A busy week for sterling.
Monday we saw the pound tumble to a new three-year low against the Euro, trading at 1.1476, the lowest level since August 2013. The exchange rate was even worse in some UK airports as holiday makers reported that they received an exchange rate of €0.9915 at Stanstead airport.
Tuesday we found out that Inflation in the UK has hit a 20 month high. The consumer price index which is the benchmark measure of inflation has increased from +0.5% in June, to +0.6% in July. The main factors behind the jump were the rising cost of alcohol, fuel and accommodation services.
While everyone was bracing themselves for more bad news regarding the state of the British economy, we had some good news. The number of people claiming unemployment benefits fell for the first time since February. 763,000 people claimed unemployment benefits in July, a decrease of 8,600 from June. The unemployment rate for the 3 months ending in June remained unchanged at 4.9%. This would suggest that “Brexit” has not dented employer confidence in the UK.

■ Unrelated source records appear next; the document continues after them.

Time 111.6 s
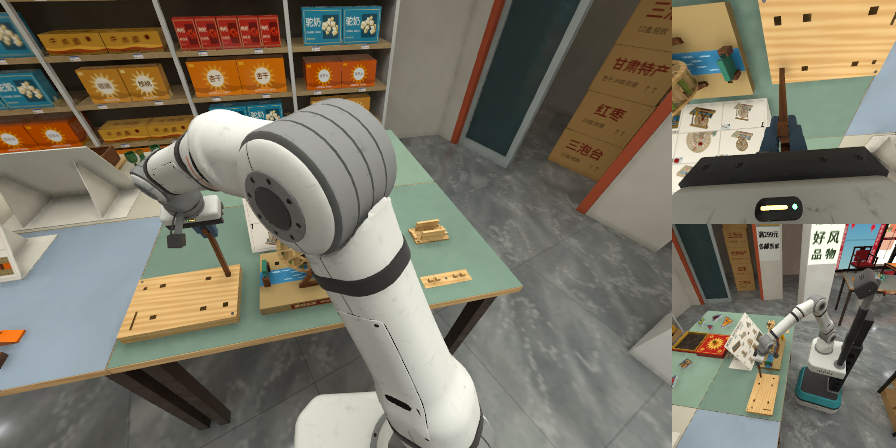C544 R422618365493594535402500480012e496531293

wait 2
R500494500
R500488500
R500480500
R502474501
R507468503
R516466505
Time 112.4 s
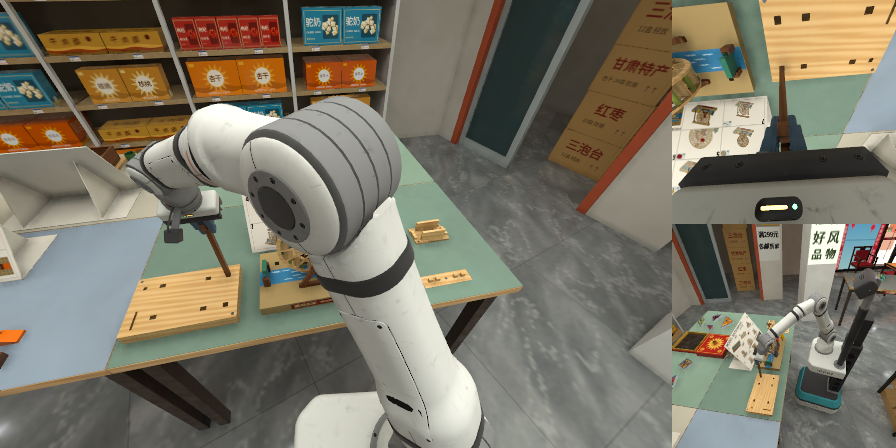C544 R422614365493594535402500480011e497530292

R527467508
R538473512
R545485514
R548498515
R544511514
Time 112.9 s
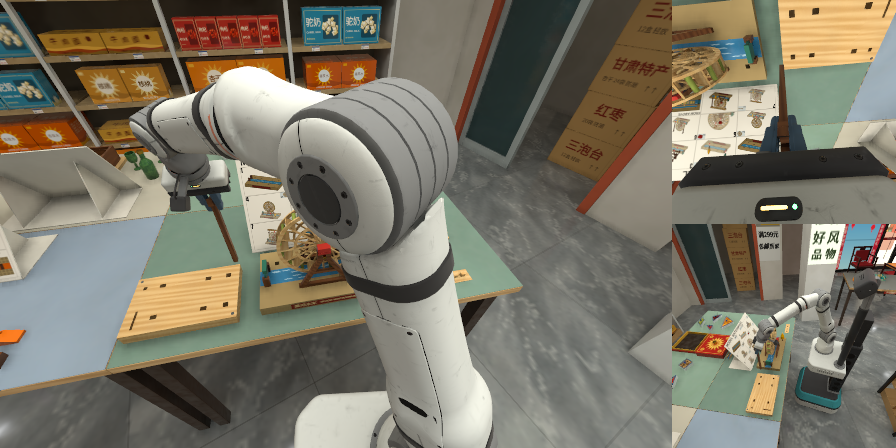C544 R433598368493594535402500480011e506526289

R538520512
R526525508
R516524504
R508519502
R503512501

The good news continued, especially for British retailers as retail sales increased by 1.4% in July, a 5.9% increase compared with the same time last year. This data would suggest that British consumers appear to be unfazed by the “Brexit” vote. The pound rallied on the back of this surprising news finishing the day 0.8% up against the US Dollar and 0.4% up against the Euro.

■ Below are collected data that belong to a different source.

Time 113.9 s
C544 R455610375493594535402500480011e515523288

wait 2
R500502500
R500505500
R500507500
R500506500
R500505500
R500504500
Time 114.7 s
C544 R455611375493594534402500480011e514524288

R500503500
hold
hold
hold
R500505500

Clearly this news did not reach Sir Philip Green on his yacht as he was slammed by MP’s for clashing with journalists in Greece as they questioned his role in the BHS collapse.
EURO
The Centre for European Economic Research (ZEW) reported that German economic sentiment increased from -6.8 in July to 0.5 in August. ZEW President Achim Wambach said "The ZEW Indicator of Economic Sentiment has partly recovered from the “Brexit” shock. Political risks within and outside the European Union, however, continue to inhibit a more optimistic economic outlook for Germany. Furthermore, uncertainty about the resilience of the EU banking sector persists."

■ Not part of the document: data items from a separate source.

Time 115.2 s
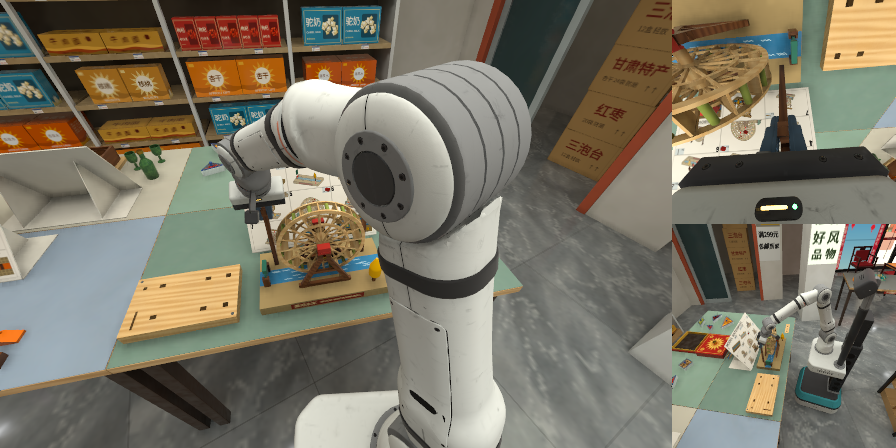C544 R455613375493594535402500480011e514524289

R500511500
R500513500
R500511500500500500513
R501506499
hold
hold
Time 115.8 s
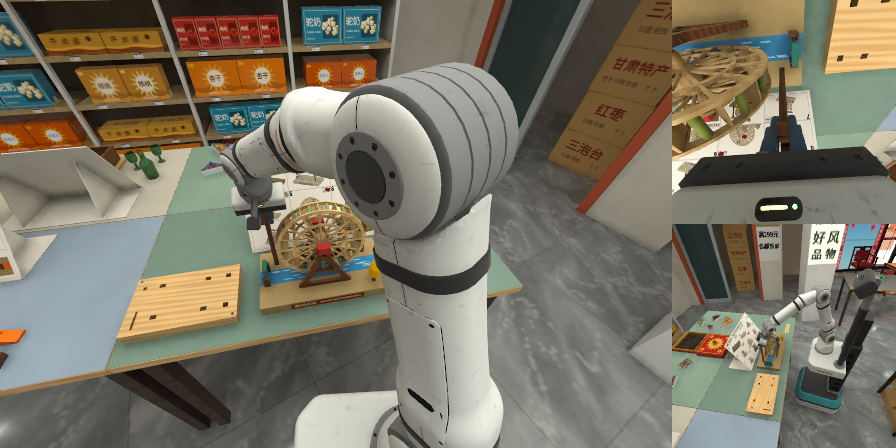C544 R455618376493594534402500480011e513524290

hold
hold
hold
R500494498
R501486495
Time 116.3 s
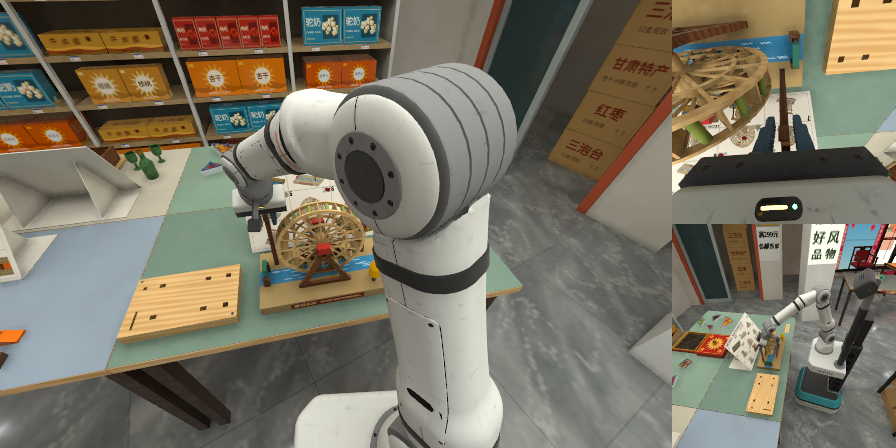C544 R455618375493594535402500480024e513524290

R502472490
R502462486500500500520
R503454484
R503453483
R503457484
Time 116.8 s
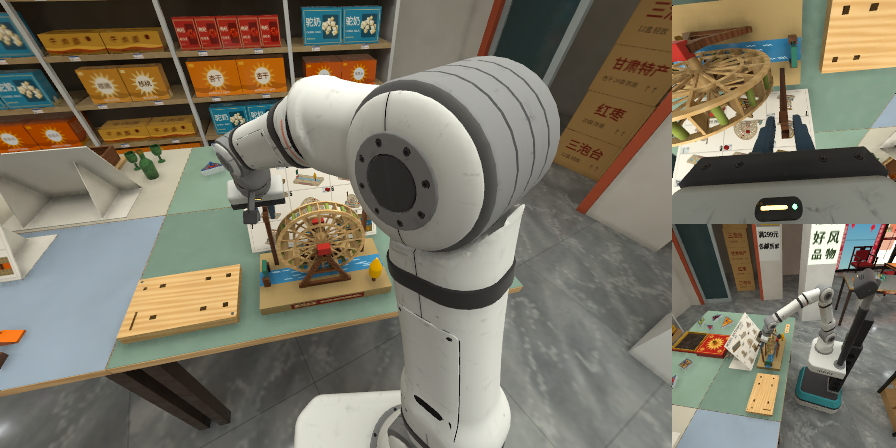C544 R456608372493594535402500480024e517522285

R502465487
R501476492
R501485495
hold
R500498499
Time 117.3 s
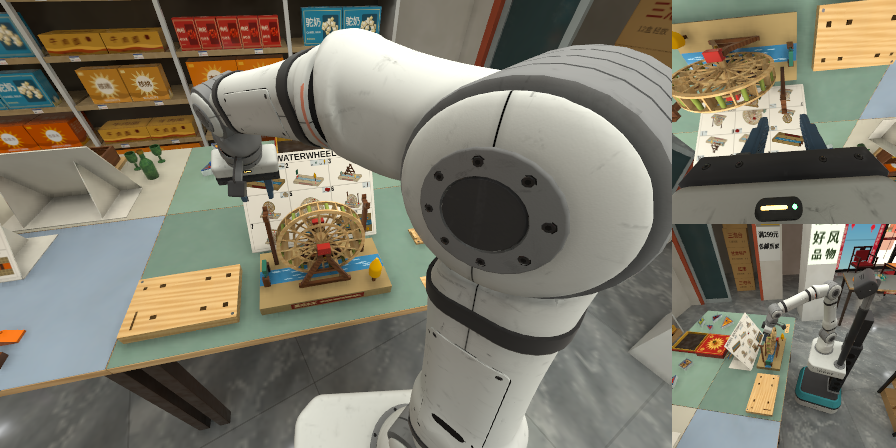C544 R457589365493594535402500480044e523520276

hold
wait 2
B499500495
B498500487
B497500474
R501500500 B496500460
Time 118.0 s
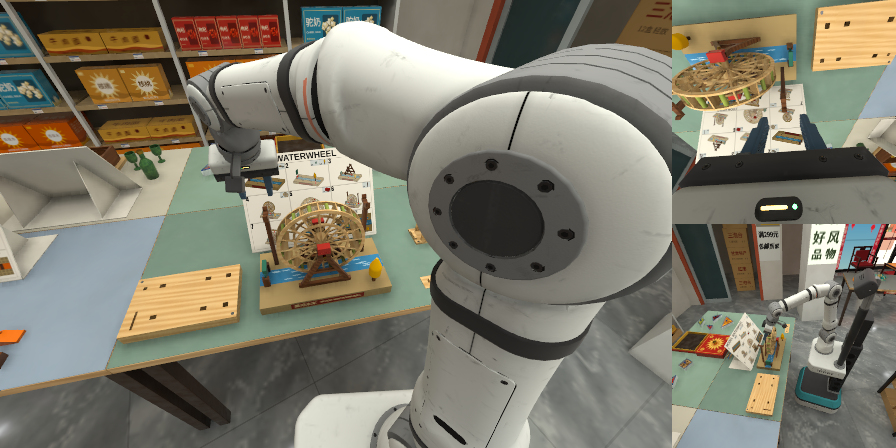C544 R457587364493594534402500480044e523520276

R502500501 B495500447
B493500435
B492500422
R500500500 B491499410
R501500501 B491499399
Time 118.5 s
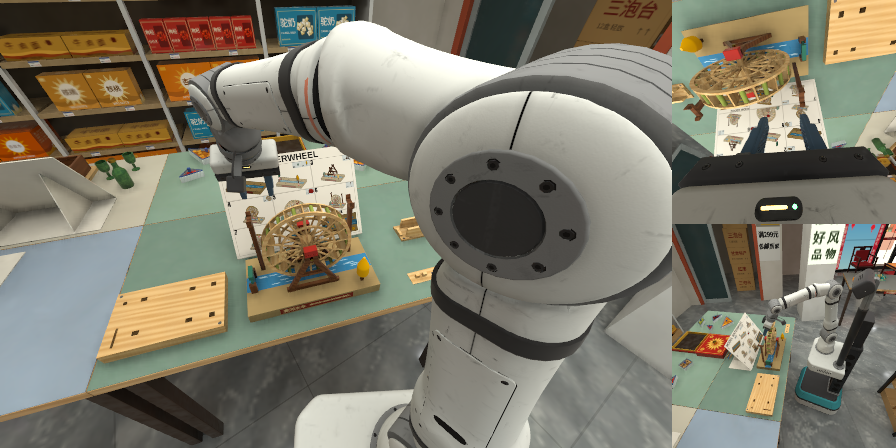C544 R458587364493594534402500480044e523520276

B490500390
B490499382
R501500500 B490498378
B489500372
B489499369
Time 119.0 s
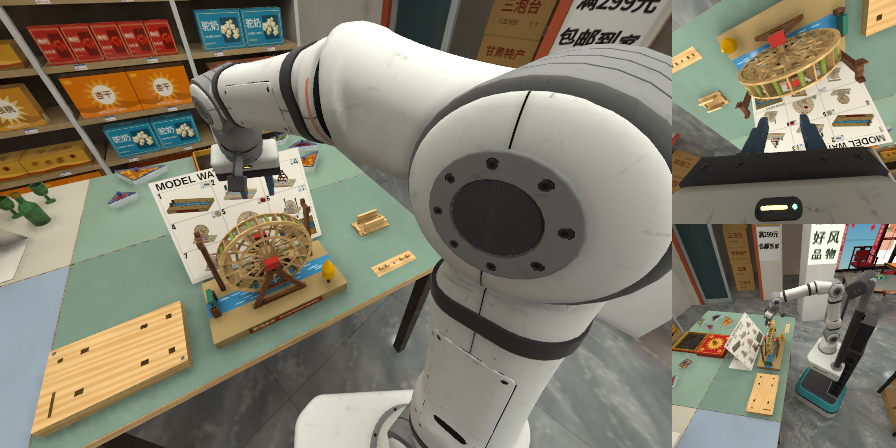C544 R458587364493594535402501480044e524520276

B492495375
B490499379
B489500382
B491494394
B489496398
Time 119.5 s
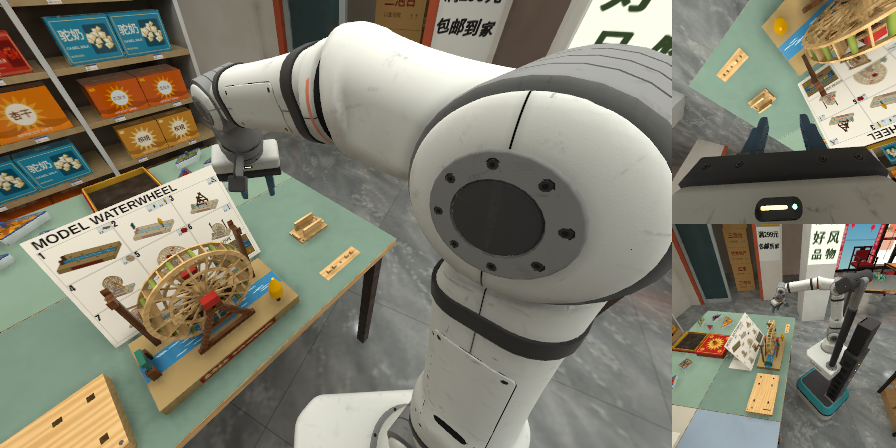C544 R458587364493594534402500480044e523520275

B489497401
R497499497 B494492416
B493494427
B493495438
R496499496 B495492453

The unemployment rate in France fell below 10% for the first time since 2012. The official figure for the second quarter was 9.9%. Many would argue that is not worth shouting from the roof tops, however this will be seen as a win for François Hollande who stated he would not stand for re-election unless there was a sustained fall in unemployment this year.
US DOLLAR
Data showed that Empire State manufacturing has declined by 5 points to -4.2, despite the negative announcement the dollar strengthened against the pound rising by 0.2%.
On Wednesday the Fed released the minutes from the July meeting, which suggested a rate increase is a possibility as early as September, but they will not commit to a hike until a strong consensus can be reached about the outlook for inflation, growth and employment.
Thursday we had Philly Fed manufacturing data which increased significantly, forecast at 1.9% it came in at 2.0.
Elsewhere
The Japanese economy grew at a much slower rate than expected in the second quarter despite aggressive measures by the government. Annualised GDP grew at 0.2% way below the forecast of 0.7%, and a worrying slowdown from the 2% it posted in the first quarter.